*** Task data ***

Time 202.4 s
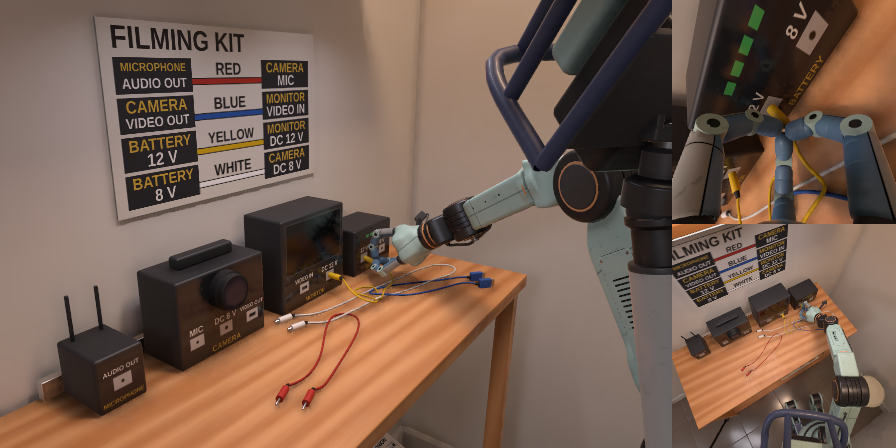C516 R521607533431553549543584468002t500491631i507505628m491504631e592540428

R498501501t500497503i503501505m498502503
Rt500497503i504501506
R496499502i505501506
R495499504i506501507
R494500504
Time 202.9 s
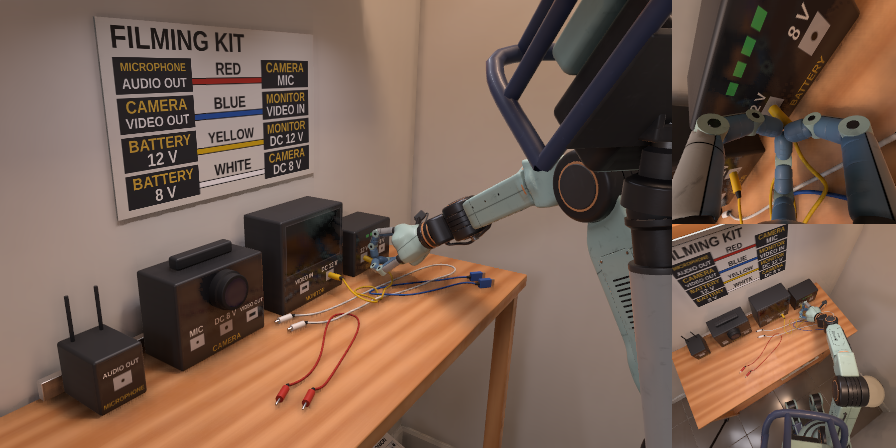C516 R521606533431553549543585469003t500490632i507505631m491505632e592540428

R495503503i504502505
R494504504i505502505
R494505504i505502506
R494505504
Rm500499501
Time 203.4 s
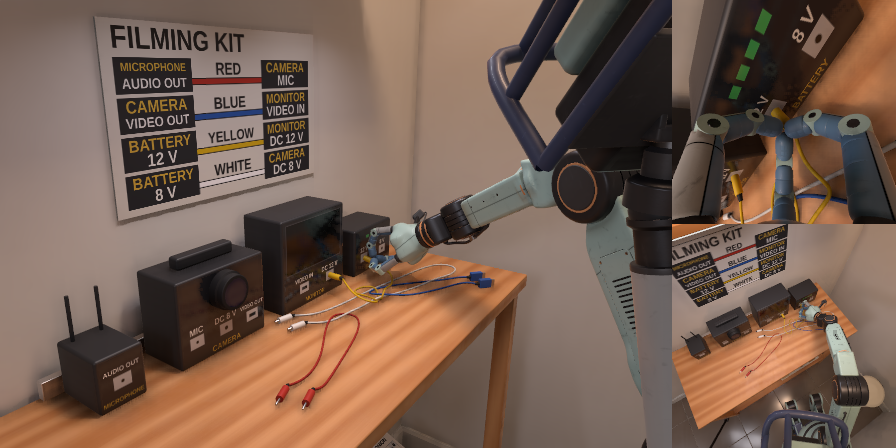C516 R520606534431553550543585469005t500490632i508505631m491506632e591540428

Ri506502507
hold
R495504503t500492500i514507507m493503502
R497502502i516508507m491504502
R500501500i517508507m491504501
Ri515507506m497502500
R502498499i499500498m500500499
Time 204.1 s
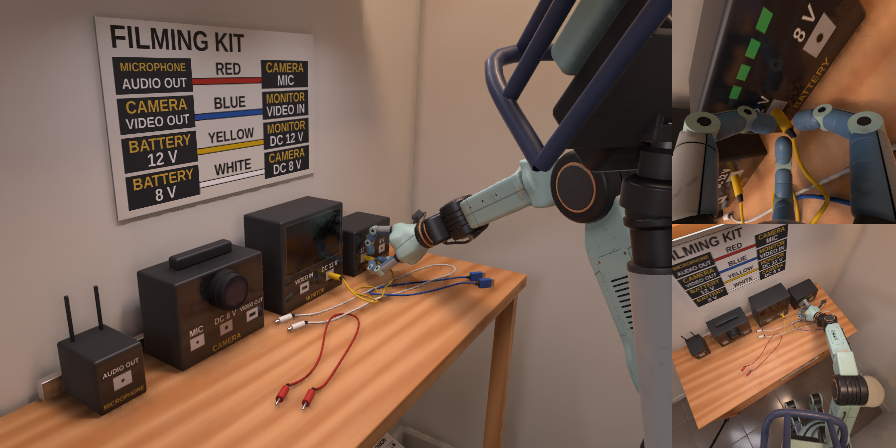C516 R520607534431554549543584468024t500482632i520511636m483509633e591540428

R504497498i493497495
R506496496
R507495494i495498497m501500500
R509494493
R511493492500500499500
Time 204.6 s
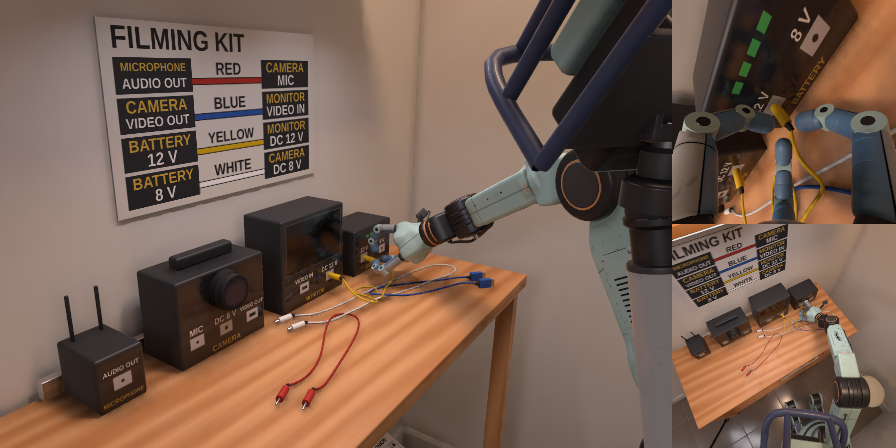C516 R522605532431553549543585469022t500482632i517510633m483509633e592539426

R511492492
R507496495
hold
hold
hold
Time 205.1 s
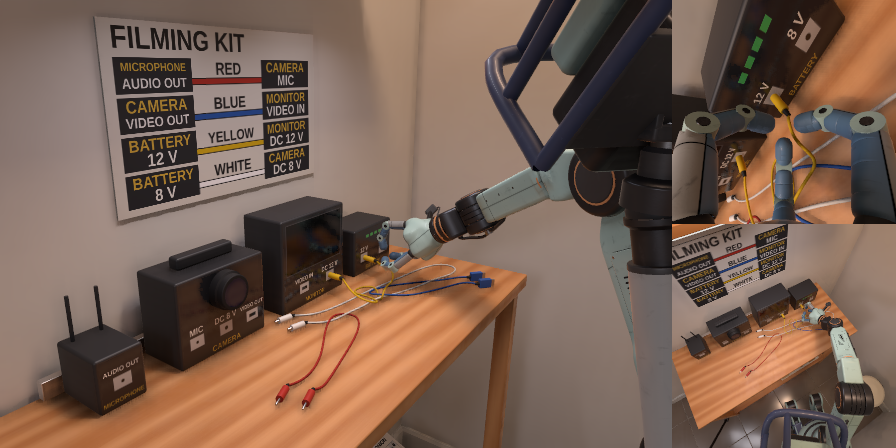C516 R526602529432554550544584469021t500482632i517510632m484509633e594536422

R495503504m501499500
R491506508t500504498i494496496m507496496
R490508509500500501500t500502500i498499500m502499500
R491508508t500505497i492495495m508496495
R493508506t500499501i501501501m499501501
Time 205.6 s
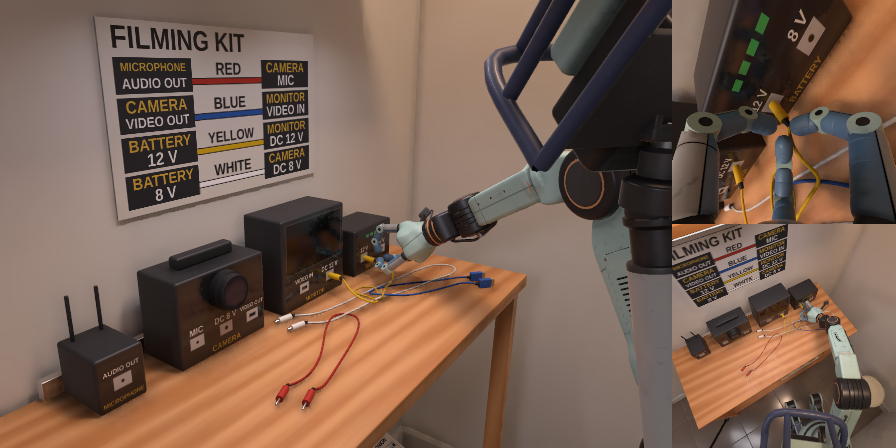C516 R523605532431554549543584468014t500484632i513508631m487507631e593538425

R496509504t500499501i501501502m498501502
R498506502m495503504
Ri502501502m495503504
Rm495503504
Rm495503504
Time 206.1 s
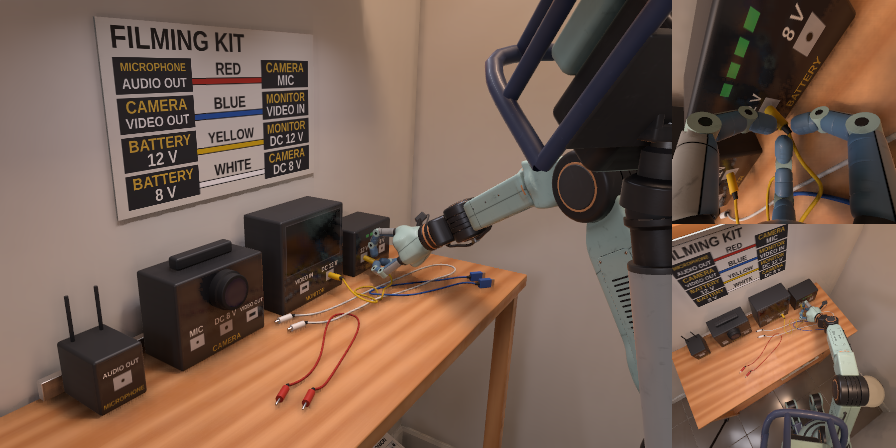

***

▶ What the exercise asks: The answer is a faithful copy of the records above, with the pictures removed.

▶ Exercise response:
Time 202.4 s
C516 R521607533431553549543584468002t500491631i507505628m491504631e592540428

R498501501t500497503i503501505m498502503
Rt500497503i504501506
R496499502i505501506
R495499504i506501507
R494500504
Time 202.9 s
C516 R521606533431553549543585469003t500490632i507505631m491505632e592540428

R495503503i504502505
R494504504i505502505
R494505504i505502506
R494505504
Rm500499501
Time 203.4 s
C516 R520606534431553550543585469005t500490632i508505631m491506632e591540428

Ri506502507
hold
R495504503t500492500i514507507m493503502
R497502502i516508507m491504502
R500501500i517508507m491504501
Ri515507506m497502500
R502498499i499500498m500500499
Time 204.1 s
C516 R520607534431554549543584468024t500482632i520511636m483509633e591540428

R504497498i493497495
R506496496
R507495494i495498497m501500500
R509494493
R511493492500500499500
Time 204.6 s
C516 R522605532431553549543585469022t500482632i517510633m483509633e592539426

R511492492
R507496495
hold
hold
hold
Time 205.1 s
C516 R526602529432554550544584469021t500482632i517510632m484509633e594536422

R495503504m501499500
R491506508t500504498i494496496m507496496
R490508509500500501500t500502500i498499500m502499500
R491508508t500505497i492495495m508496495
R493508506t500499501i501501501m499501501
Time 205.6 s
C516 R523605532431554549543584468014t500484632i513508631m487507631e593538425

R496509504t500499501i501501502m498501502
R498506502m495503504
Ri502501502m495503504
Rm495503504
Rm495503504
Time 206.1 s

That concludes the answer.